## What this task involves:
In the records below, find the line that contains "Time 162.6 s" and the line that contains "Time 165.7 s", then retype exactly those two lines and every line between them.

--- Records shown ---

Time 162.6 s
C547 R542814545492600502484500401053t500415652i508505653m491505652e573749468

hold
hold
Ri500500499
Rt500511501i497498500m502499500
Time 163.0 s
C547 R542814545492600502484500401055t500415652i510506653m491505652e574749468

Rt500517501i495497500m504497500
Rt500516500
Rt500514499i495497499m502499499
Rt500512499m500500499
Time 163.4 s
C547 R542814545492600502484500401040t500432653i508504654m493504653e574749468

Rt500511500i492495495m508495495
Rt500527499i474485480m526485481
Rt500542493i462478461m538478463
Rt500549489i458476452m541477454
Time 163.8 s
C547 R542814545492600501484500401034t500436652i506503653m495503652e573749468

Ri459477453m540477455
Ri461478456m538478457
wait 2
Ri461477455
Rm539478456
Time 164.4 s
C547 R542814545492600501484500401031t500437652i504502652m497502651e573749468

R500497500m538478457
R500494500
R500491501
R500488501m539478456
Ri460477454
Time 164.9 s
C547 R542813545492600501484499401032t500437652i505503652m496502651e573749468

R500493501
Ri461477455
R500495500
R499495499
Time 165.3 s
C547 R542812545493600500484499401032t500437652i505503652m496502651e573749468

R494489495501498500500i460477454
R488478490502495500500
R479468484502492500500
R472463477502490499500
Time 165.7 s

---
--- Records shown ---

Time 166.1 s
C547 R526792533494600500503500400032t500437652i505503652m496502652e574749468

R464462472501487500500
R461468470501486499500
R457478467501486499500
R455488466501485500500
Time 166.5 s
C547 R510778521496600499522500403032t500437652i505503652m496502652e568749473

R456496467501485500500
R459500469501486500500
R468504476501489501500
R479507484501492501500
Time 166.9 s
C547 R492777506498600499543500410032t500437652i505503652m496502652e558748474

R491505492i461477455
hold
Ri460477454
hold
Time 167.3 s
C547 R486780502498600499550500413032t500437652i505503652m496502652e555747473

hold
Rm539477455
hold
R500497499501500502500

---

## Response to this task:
Time 162.6 s
C547 R542814545492600502484500401053t500415652i508505653m491505652e573749468

hold
hold
Ri500500499
Rt500511501i497498500m502499500
Time 163.0 s
C547 R542814545492600502484500401055t500415652i510506653m491505652e574749468

Rt500517501i495497500m504497500
Rt500516500
Rt500514499i495497499m502499499
Rt500512499m500500499
Time 163.4 s
C547 R542814545492600502484500401040t500432653i508504654m493504653e574749468

Rt500511500i492495495m508495495
Rt500527499i474485480m526485481
Rt500542493i462478461m538478463
Rt500549489i458476452m541477454
Time 163.8 s
C547 R542814545492600501484500401034t500436652i506503653m495503652e573749468

Ri459477453m540477455
Ri461478456m538478457
wait 2
Ri461477455
Rm539478456
Time 164.4 s
C547 R542814545492600501484500401031t500437652i504502652m497502651e573749468

R500497500m538478457
R500494500
R500491501
R500488501m539478456
Ri460477454
Time 164.9 s
C547 R542813545492600501484499401032t500437652i505503652m496502651e573749468

R500493501
Ri461477455
R500495500
R499495499
Time 165.3 s
C547 R542812545493600500484499401032t500437652i505503652m496502651e573749468

R494489495501498500500i460477454
R488478490502495500500
R479468484502492500500
R472463477502490499500
Time 165.7 s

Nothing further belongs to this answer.